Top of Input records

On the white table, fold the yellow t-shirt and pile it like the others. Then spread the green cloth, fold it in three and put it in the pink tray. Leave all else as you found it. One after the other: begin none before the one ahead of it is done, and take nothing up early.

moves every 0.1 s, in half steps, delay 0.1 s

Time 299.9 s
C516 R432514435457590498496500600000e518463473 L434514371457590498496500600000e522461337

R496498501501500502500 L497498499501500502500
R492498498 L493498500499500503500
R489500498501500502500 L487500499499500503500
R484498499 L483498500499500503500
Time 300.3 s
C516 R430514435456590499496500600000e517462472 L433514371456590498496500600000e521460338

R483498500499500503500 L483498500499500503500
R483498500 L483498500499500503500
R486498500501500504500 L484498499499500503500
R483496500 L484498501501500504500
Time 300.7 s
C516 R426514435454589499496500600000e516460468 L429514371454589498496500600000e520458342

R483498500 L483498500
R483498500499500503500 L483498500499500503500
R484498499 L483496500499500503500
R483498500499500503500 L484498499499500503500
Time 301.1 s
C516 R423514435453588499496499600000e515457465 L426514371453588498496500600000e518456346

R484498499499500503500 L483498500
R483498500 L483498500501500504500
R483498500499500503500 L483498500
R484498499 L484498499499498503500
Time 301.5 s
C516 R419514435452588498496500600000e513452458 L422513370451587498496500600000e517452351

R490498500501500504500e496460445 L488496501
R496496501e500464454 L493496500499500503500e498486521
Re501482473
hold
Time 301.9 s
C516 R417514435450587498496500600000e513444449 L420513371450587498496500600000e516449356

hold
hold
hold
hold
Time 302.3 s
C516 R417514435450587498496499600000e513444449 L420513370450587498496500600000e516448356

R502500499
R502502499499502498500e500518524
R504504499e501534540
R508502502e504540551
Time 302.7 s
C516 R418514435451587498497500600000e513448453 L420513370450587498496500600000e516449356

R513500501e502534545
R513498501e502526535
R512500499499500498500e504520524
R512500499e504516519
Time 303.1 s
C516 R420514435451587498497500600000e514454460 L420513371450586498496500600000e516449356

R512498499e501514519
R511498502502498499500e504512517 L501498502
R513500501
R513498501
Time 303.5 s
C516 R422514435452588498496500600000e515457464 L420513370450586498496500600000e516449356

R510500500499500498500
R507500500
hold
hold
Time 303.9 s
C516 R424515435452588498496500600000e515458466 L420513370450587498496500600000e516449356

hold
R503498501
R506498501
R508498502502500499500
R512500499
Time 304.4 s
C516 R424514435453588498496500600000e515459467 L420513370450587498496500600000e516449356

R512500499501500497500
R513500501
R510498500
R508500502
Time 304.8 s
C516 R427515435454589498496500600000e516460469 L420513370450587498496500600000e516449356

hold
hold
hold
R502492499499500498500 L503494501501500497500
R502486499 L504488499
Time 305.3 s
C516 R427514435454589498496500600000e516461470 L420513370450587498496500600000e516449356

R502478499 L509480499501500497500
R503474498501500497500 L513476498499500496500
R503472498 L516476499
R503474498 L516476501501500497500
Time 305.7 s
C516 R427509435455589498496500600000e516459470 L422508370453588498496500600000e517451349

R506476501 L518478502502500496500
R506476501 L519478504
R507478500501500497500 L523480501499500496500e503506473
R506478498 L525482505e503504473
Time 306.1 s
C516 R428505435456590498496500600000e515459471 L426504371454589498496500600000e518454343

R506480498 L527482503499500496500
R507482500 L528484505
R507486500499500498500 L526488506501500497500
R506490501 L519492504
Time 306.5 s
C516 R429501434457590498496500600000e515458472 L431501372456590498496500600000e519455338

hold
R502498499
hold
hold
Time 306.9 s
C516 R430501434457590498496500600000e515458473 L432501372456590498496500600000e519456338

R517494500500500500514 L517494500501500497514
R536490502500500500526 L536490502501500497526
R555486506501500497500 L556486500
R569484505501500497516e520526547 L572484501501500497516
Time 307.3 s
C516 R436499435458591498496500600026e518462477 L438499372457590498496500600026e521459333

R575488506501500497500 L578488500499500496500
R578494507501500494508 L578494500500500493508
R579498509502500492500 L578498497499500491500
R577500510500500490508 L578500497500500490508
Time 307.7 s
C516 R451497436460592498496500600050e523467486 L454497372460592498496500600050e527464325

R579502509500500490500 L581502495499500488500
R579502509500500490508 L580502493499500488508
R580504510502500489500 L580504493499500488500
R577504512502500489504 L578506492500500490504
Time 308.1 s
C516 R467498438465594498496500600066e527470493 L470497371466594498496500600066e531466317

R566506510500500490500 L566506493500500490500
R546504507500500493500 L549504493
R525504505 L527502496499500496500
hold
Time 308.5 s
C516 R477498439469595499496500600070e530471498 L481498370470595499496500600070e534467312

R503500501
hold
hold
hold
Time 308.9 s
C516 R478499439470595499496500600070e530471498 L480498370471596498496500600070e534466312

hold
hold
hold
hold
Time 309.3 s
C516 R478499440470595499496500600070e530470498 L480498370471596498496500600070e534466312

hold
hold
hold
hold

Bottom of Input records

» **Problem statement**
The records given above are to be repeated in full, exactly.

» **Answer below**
On the white table, fold the yellow t-shirt and pile it like the others. Then spread the green cloth, fold it in three and put it in the pink tray. Leave all else as you found it. One after the other: begin none before the one ahead of it is done, and take nothing up early.

moves every 0.1 s, in half steps, delay 0.1 s

Time 299.9 s
C516 R432514435457590498496500600000e518463473 L434514371457590498496500600000e522461337

R496498501501500502500 L497498499501500502500
R492498498 L493498500499500503500
R489500498501500502500 L487500499499500503500
R484498499 L483498500499500503500
Time 300.3 s
C516 R430514435456590499496500600000e517462472 L433514371456590498496500600000e521460338

R483498500499500503500 L483498500499500503500
R483498500 L483498500499500503500
R486498500501500504500 L484498499499500503500
R483496500 L484498501501500504500
Time 300.7 s
C516 R426514435454589499496500600000e516460468 L429514371454589498496500600000e520458342

R483498500 L483498500
R483498500499500503500 L483498500499500503500
R484498499 L483496500499500503500
R483498500499500503500 L484498499499500503500
Time 301.1 s
C516 R423514435453588499496499600000e515457465 L426514371453588498496500600000e518456346

R484498499499500503500 L483498500
R483498500 L483498500501500504500
R483498500499500503500 L483498500
R484498499 L484498499499498503500
Time 301.5 s
C516 R419514435452588498496500600000e513452458 L422513370451587498496500600000e517452351

R490498500501500504500e496460445 L488496501
R496496501e500464454 L493496500499500503500e498486521
Re501482473
hold
Time 301.9 s
C516 R417514435450587498496500600000e513444449 L420513371450587498496500600000e516449356

hold
hold
hold
hold
Time 302.3 s
C516 R417514435450587498496499600000e513444449 L420513370450587498496500600000e516448356

R502500499
R502502499499502498500e500518524
R504504499e501534540
R508502502e504540551
Time 302.7 s
C516 R418514435451587498497500600000e513448453 L420513370450587498496500600000e516449356

R513500501e502534545
R513498501e502526535
R512500499499500498500e504520524
R512500499e504516519
Time 303.1 s
C516 R420514435451587498497500600000e514454460 L420513371450586498496500600000e516449356

R512498499e501514519
R511498502502498499500e504512517 L501498502
R513500501
R513498501
Time 303.5 s
C516 R422514435452588498496500600000e515457464 L420513370450586498496500600000e516449356

R510500500499500498500
R507500500
hold
hold
Time 303.9 s
C516 R424515435452588498496500600000e515458466 L420513370450587498496500600000e516449356

hold
R503498501
R506498501
R508498502502500499500
R512500499
Time 304.4 s
C516 R424514435453588498496500600000e515459467 L420513370450587498496500600000e516449356

R512500499501500497500
R513500501
R510498500
R508500502
Time 304.8 s
C516 R427515435454589498496500600000e516460469 L420513370450587498496500600000e516449356

hold
hold
hold
R502492499499500498500 L503494501501500497500
R502486499 L504488499
Time 305.3 s
C516 R427514435454589498496500600000e516461470 L420513370450587498496500600000e516449356

R502478499 L509480499501500497500
R503474498501500497500 L513476498499500496500
R503472498 L516476499
R503474498 L516476501501500497500
Time 305.7 s
C516 R427509435455589498496500600000e516459470 L422508370453588498496500600000e517451349

R506476501 L518478502502500496500
R506476501 L519478504
R507478500501500497500 L523480501499500496500e503506473
R506478498 L525482505e503504473
Time 306.1 s
C516 R428505435456590498496500600000e515459471 L426504371454589498496500600000e518454343

R506480498 L527482503499500496500
R507482500 L528484505
R507486500499500498500 L526488506501500497500
R506490501 L519492504
Time 306.5 s
C516 R429501434457590498496500600000e515458472 L431501372456590498496500600000e519455338

hold
R502498499
hold
hold
Time 306.9 s
C516 R430501434457590498496500600000e515458473 L432501372456590498496500600000e519456338

R517494500500500500514 L517494500501500497514
R536490502500500500526 L536490502501500497526
R555486506501500497500 L556486500
R569484505501500497516e520526547 L572484501501500497516
Time 307.3 s
C516 R436499435458591498496500600026e518462477 L438499372457590498496500600026e521459333

R575488506501500497500 L578488500499500496500
R578494507501500494508 L578494500500500493508
R579498509502500492500 L578498497499500491500
R577500510500500490508 L578500497500500490508
Time 307.7 s
C516 R451497436460592498496500600050e523467486 L454497372460592498496500600050e527464325

R579502509500500490500 L581502495499500488500
R579502509500500490508 L580502493499500488508
R580504510502500489500 L580504493499500488500
R577504512502500489504 L578506492500500490504
Time 308.1 s
C516 R467498438465594498496500600066e527470493 L470497371466594498496500600066e531466317

R566506510500500490500 L566506493500500490500
R546504507500500493500 L549504493
R525504505 L527502496499500496500
hold
Time 308.5 s
C516 R477498439469595499496500600070e530471498 L481498370470595499496500600070e534467312

R503500501
hold
hold
hold
Time 308.9 s
C516 R478499439470595499496500600070e530471498 L480498370471596498496500600070e534466312

hold
hold
hold
hold
Time 309.3 s
C516 R478499440470595499496500600070e530470498 L480498370471596498496500600070e534466312

hold
hold
hold
hold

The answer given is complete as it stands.